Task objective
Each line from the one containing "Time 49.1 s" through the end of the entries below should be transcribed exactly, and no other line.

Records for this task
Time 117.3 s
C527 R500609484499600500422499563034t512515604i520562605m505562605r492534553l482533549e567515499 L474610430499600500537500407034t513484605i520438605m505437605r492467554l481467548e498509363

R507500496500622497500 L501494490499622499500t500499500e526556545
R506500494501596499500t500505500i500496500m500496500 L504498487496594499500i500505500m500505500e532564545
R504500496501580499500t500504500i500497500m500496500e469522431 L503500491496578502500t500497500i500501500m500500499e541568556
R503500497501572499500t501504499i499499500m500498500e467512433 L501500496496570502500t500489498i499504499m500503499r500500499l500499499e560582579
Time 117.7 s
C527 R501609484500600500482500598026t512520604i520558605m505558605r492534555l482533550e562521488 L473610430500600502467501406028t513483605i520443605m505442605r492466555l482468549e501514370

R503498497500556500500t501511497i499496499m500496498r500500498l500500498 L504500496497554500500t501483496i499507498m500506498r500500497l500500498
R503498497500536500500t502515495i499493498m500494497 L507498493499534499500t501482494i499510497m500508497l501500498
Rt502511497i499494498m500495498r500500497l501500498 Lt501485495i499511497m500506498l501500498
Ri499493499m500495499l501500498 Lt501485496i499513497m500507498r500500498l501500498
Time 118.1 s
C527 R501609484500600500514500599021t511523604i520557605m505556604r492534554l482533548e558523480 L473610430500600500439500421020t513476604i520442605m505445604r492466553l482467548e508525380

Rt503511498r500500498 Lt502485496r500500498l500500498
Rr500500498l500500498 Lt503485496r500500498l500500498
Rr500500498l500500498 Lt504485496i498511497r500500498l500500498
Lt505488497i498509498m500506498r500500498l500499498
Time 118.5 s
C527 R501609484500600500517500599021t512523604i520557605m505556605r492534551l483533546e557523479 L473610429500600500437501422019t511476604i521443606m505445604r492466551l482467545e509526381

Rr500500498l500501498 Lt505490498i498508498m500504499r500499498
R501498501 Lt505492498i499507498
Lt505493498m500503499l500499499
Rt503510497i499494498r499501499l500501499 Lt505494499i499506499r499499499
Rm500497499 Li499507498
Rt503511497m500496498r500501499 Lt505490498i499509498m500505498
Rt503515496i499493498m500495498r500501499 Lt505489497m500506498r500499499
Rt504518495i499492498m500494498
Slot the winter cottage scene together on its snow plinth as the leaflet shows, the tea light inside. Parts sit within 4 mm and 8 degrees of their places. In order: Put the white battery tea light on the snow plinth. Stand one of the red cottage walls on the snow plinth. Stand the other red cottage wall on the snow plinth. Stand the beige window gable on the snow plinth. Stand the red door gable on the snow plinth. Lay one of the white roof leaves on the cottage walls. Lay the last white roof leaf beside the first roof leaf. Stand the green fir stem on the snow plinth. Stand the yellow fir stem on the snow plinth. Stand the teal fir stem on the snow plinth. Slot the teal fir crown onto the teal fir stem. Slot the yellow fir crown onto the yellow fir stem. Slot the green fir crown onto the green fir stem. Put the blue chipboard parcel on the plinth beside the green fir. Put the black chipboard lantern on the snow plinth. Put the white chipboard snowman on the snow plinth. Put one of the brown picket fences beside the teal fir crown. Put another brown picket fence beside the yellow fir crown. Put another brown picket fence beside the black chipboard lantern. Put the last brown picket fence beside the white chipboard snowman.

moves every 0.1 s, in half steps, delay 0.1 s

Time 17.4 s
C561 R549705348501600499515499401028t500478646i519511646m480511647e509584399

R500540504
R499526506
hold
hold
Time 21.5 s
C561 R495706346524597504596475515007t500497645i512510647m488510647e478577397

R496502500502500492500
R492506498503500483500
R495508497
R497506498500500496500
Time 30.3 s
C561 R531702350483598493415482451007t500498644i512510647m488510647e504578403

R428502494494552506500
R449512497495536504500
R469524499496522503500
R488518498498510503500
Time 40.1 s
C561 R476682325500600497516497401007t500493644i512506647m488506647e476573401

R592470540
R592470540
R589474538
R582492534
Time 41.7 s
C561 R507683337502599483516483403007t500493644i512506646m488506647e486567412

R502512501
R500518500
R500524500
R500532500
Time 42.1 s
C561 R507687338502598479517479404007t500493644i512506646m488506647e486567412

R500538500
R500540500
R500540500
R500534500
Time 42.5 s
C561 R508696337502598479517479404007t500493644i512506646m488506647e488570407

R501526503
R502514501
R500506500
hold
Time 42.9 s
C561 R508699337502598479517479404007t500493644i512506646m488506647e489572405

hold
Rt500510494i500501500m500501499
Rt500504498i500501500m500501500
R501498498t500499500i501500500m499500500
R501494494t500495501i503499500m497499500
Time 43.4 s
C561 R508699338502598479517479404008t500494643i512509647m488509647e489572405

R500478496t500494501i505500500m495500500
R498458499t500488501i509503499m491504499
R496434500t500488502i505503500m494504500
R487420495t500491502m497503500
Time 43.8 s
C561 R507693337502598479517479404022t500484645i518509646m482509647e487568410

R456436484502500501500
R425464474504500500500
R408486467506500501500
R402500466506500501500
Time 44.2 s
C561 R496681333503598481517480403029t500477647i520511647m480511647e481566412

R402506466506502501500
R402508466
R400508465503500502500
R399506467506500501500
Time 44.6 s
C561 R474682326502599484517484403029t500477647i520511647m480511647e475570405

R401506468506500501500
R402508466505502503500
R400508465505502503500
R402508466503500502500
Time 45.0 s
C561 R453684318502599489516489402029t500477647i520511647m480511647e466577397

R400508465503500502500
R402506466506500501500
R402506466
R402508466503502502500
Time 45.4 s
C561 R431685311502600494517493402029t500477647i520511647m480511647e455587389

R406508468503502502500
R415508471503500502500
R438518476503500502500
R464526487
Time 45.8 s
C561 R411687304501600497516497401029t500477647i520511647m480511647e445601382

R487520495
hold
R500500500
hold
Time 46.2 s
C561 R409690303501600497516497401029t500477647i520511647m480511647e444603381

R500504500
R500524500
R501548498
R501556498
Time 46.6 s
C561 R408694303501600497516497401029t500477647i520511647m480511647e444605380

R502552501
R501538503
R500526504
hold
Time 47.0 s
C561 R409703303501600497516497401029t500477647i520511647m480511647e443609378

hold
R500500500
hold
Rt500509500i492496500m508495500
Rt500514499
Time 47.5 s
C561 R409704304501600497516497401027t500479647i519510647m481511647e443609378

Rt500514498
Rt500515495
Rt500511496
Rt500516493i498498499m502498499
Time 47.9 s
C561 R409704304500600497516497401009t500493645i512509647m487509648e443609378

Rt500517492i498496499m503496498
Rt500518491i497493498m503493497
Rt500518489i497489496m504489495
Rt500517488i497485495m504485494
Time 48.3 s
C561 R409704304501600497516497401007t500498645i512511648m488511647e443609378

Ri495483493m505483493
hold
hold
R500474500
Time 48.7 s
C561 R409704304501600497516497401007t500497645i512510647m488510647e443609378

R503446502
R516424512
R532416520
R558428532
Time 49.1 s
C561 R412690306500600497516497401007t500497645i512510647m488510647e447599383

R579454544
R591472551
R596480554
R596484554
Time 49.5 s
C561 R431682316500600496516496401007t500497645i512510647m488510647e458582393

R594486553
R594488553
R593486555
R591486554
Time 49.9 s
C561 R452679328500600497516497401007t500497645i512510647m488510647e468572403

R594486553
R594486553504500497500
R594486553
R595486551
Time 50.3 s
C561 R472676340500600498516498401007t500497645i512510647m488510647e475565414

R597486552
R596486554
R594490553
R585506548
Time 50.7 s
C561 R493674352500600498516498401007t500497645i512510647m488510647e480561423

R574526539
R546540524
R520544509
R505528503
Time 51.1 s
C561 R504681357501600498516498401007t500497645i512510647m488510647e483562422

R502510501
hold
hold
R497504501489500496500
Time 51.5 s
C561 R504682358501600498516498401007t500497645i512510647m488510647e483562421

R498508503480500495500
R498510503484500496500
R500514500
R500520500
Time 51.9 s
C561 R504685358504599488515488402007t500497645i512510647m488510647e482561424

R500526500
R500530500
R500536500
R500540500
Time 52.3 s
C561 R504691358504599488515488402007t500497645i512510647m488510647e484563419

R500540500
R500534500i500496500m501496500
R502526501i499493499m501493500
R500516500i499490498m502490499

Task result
Time 49.1 s
C561 R412690306500600497516497401007t500497645i512510647m488510647e447599383

R579454544
R591472551
R596480554
R596484554
Time 49.5 s
C561 R431682316500600496516496401007t500497645i512510647m488510647e458582393

R594486553
R594488553
R593486555
R591486554
Time 49.9 s
C561 R452679328500600497516497401007t500497645i512510647m488510647e468572403

R594486553
R594486553504500497500
R594486553
R595486551
Time 50.3 s
C561 R472676340500600498516498401007t500497645i512510647m488510647e475565414

R597486552
R596486554
R594490553
R585506548
Time 50.7 s
C561 R493674352500600498516498401007t500497645i512510647m488510647e480561423

R574526539
R546540524
R520544509
R505528503
Time 51.1 s
C561 R504681357501600498516498401007t500497645i512510647m488510647e483562422

R502510501
hold
hold
R497504501489500496500
Time 51.5 s
C561 R504682358501600498516498401007t500497645i512510647m488510647e483562421

R498508503480500495500
R498510503484500496500
R500514500
R500520500
Time 51.9 s
C561 R504685358504599488515488402007t500497645i512510647m488510647e482561424

R500526500
R500530500
R500536500
R500540500
Time 52.3 s
C561 R504691358504599488515488402007t500497645i512510647m488510647e484563419

R500540500
R500534500i500496500m501496500
R502526501i499493499m501493500
R500516500i499490498m502490499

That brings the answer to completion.